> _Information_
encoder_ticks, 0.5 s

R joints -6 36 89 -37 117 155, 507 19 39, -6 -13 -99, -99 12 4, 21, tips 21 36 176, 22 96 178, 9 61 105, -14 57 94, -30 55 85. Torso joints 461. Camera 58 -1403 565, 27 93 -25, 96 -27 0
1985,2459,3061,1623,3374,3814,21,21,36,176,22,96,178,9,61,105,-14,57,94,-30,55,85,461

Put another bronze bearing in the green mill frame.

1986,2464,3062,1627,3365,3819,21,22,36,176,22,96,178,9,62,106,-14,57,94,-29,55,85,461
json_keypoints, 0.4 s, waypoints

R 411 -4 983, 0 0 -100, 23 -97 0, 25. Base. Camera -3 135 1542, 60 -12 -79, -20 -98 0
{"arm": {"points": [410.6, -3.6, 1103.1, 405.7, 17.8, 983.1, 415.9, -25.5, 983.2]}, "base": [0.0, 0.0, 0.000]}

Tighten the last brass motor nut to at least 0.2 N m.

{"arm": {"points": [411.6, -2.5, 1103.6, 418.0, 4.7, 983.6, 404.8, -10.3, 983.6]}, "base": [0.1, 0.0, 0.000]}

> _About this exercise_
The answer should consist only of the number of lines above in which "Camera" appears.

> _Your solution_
2